The following types are used in workflow output lineage records:
| Type | JSON representation | Nextflow type |
| ---- | ------------------- | ------------- |
| `Collection` | array (or index file path) | `Bag`, `List`, `Set` |
| `Map` | object | `Map`, `Record` |
| `Path` | string with `lid://` prefix | `Path` |
When labels are assigned to a workflow output with the `label` directive, they appear in the `labels` field of each corresponding `FileOutput` record:
```console
$ nextflow lineage view lid://9410d13abeec617640b5fe9735ba12fc/multiqc_report.html
{
"version": "lineage/v1beta1",
"type": "FileOutput",
"path": "/results/multiqc_report.html",
...
"labels": ["qc", "summary"]
}
```
Labels can be used to filter files when querying lineage records with the `nextflow lineage find` command. See {ref}`workflow-output-labels` for details on assigning labels to workflow outputs.

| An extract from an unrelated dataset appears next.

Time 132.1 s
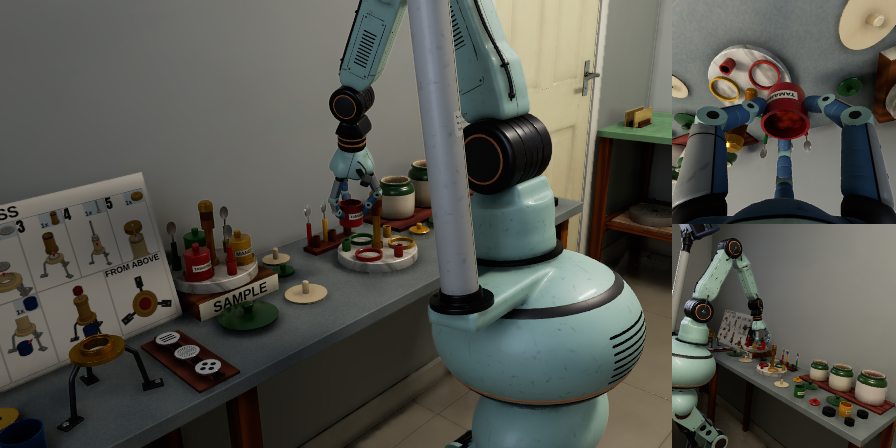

## Use lineage in a Nextflow script
Since lineage IDs are valid URIs, output files in the lineage store can be accessed by their LID in a Nextflow script, like any other path. The LID path returns the *real* path as defined by the `path` field in the `FileOutput` record.

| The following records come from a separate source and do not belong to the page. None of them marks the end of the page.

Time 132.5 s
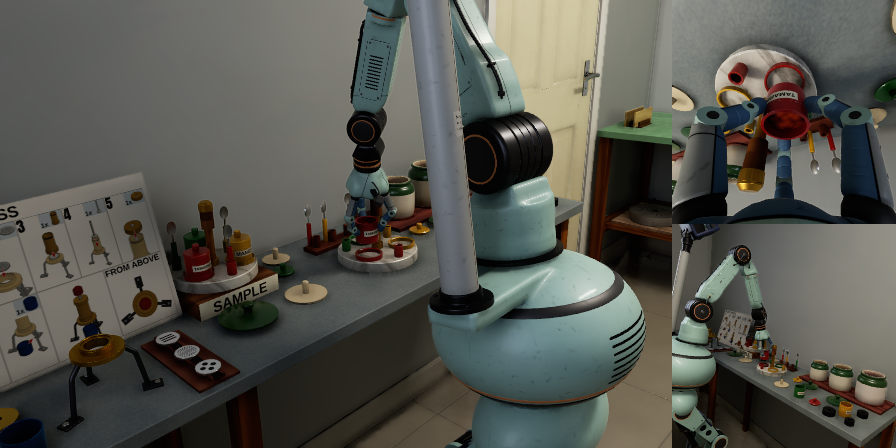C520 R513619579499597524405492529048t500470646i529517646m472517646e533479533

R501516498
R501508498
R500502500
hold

The following script uses the `samples.json` from the previous example as an input samplesheet:
```nextflow
channel.fromPath('lid://9410d13abeec617640b5fe9735ba12fc/samples.json')
.splitJson()
.view()
```
It should produce the following output:
```console
[id:gut, quant:/results/gut/quant, fastqc:/results/gut/fastqc]
```
The `fromLineage` channel factory can also be used to query lineage records in a similar manner as the `find` subcommand. See {ref}`channel-from-lineage` for details.